By the way, US intelligence agencies are not limited to stationary tracking systems. They have long been using StingRay interceptor stations on special vehicles that can drive up to a given target. And in November, the Wall Street Journal reported that the US Department of Justice was using Cessna airplanes with fake base stations to intercept user data:

Who is to blame and what to do?

First of all, it should be noted that despite the loud headlines of the newspapers, the described technologies are now available not only to special services. In fact, wiretapping of mobile networks and protection from it have become a new high-tech market. And as in any market, new, cheaper solutions are constantly appearing here.

In August 2014, Popular Science magazine spoke about how the ESD America security team is promoting its own development, the “specially protected” CryptoPhone 500 Android-based smartphone. Since there are already several similar products on the market, the developers used an unofficial advertising move. With the help of their advanced smartphone, they found 17 fake base stations in the United States that forcefully disable data encryption:



One such wiretapping station was found near a large casino in Las Vegas, a few more - near US military bases. Who, except the NSA, can use this technique? Yes, anyone. True, commercial complexes are expensive - more than $ 100 thousand. However, you can significantly reduce the price of a solution if you use free software to create your own base station.

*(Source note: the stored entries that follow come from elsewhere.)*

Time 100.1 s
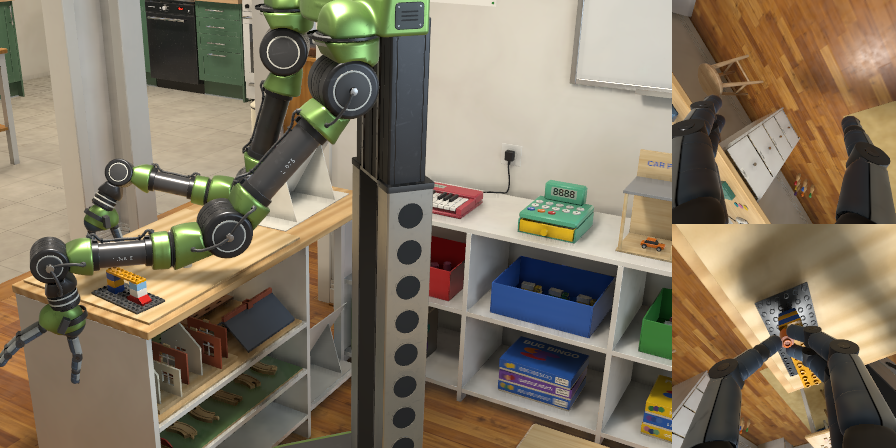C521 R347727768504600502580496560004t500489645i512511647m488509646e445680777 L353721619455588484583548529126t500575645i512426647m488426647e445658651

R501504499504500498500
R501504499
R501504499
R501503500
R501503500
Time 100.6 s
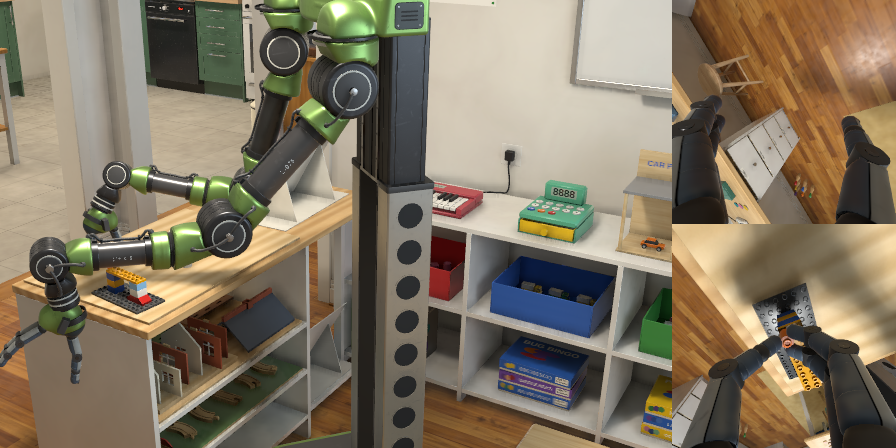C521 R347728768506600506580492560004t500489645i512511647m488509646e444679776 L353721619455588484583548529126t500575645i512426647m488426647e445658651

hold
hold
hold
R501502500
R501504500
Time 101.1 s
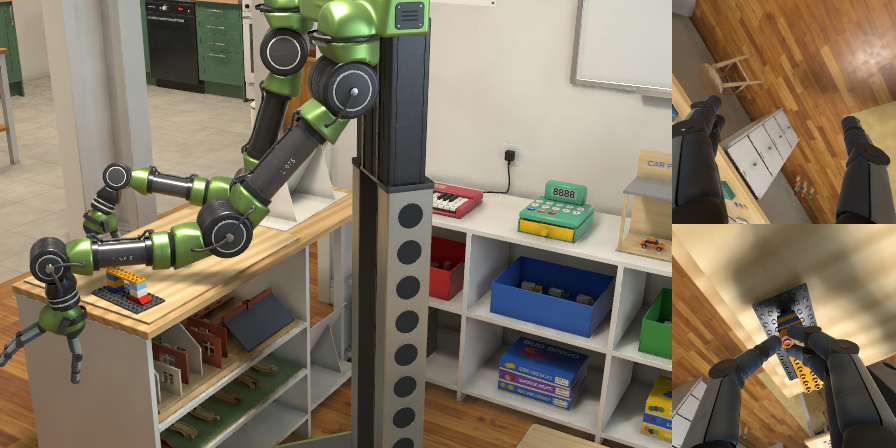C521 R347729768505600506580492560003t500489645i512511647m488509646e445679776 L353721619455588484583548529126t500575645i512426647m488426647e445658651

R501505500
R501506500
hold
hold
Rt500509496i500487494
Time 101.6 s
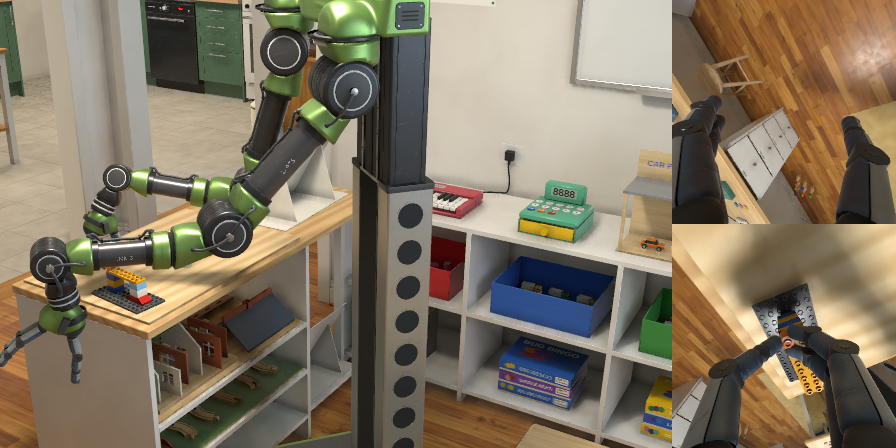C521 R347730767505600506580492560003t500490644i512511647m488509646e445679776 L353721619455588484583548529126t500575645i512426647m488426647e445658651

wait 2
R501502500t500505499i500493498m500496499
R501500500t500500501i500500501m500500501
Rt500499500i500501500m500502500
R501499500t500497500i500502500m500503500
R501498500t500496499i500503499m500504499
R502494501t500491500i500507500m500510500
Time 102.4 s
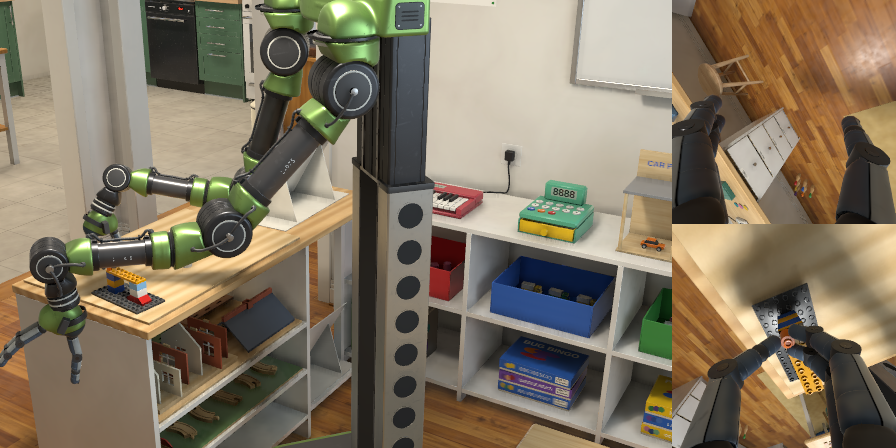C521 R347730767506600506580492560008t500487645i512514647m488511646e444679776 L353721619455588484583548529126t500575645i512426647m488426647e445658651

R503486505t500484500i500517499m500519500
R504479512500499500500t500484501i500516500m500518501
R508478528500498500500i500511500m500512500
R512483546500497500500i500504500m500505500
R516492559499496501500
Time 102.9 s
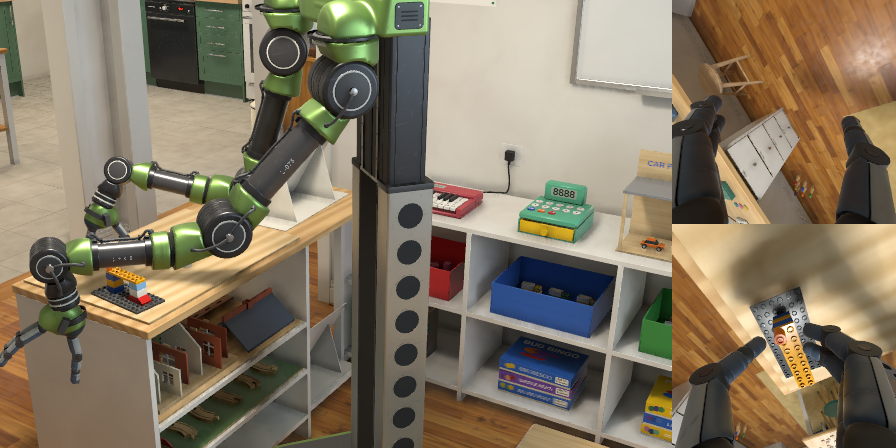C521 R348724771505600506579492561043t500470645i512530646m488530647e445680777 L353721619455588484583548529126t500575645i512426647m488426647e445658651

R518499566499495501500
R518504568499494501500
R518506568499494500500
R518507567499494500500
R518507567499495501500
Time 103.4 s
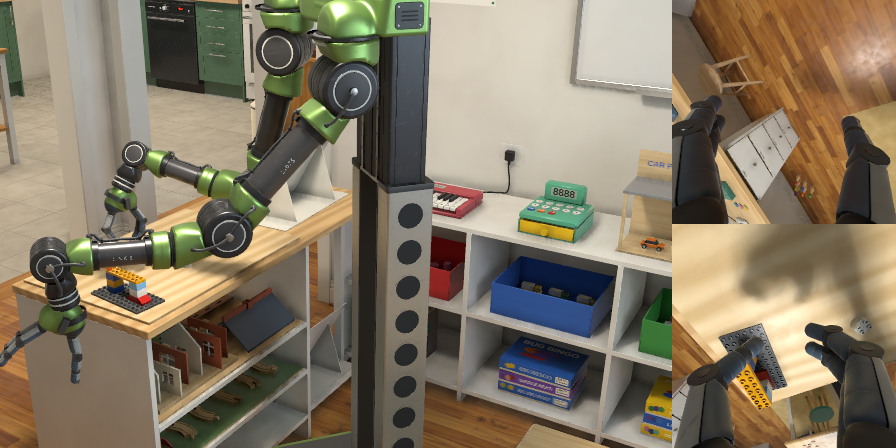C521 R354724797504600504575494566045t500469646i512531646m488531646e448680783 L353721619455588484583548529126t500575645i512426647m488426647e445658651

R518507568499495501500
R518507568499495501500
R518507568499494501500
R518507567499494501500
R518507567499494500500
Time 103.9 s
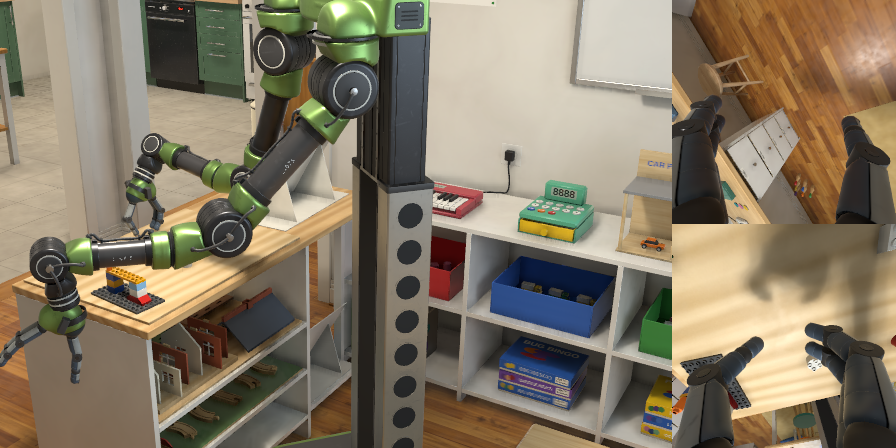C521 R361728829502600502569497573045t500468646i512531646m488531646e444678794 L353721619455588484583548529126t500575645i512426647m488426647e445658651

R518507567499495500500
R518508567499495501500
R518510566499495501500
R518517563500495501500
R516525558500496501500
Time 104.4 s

How to escape from this? One of the options already mentioned above - "protected" smartphone. However, the pleasure is not cheap: CryptoPhone costs $ 3,500. For this money, the client receives a "closure" of a number of attack vectors that appeared higher on our list. In particular, there is control of known vulnerabilities of Android OS, control of suspicious activity of mobile applications, and even baseband processor monitoring: it is this feature that allows you to determine the connection of a fake base interceptor station, which is not noticed by ordinary smartphones.

It is more difficult to protect yourself from fake base stations with a regular phone, but you can still do something. UMTS (G3) networks use mutual authentication of a mobile station in a cellular network, and a cellular network in a mobile station. Therefore, one of the signs of wiretapping is forced switching from the G4 and G3 modes to the less safe G2 mode. If the user disables 2G mode in advance, this will make it more difficult for an attacker to intercept a radio broadcast. Some mobile phone models allow you to switch the type of network used:



Also, many Android-based phones have a service menu, called by the * # * # 4636 # # # command, where you can select the type of network. However, such a decision is fraught with increased battery consumption, as well as loss of communication in the absence of 3G network coverage.



Fake base stations allow you to intercept any data transmitted over the cellular network - but this requires the physical presence of the subscriber in the coverage area of ​​the base station. Therefore, a more advanced method of surveillance can be considered attacks on the SS7 network , allowing you to intercept subscriber data, as well as its location, from anywhere in the world. It also has its own commercial solutions: in one of the past posts we talked about the SkyLock system of the American company Verint, which allows you to track any subscribers around the world.

How can you prevent wiretapping in this case? Since the attacks are based on legitimate messages from the SS7 signaling network, coarse filtering of these messages can have a negative impact on the entire service. According to the experience of experts of Positive Technologies, adequate protection against attacks on SS7 should be a set of measures on the operator’s side, including monitoring of SS7 traffic and “smart” filtering control, which allows blocking only attempts of attacks and fraud. More information about how this is implemented on the basis of our products can be found in the article “ Security of mobile communication networks based on SS7 ”.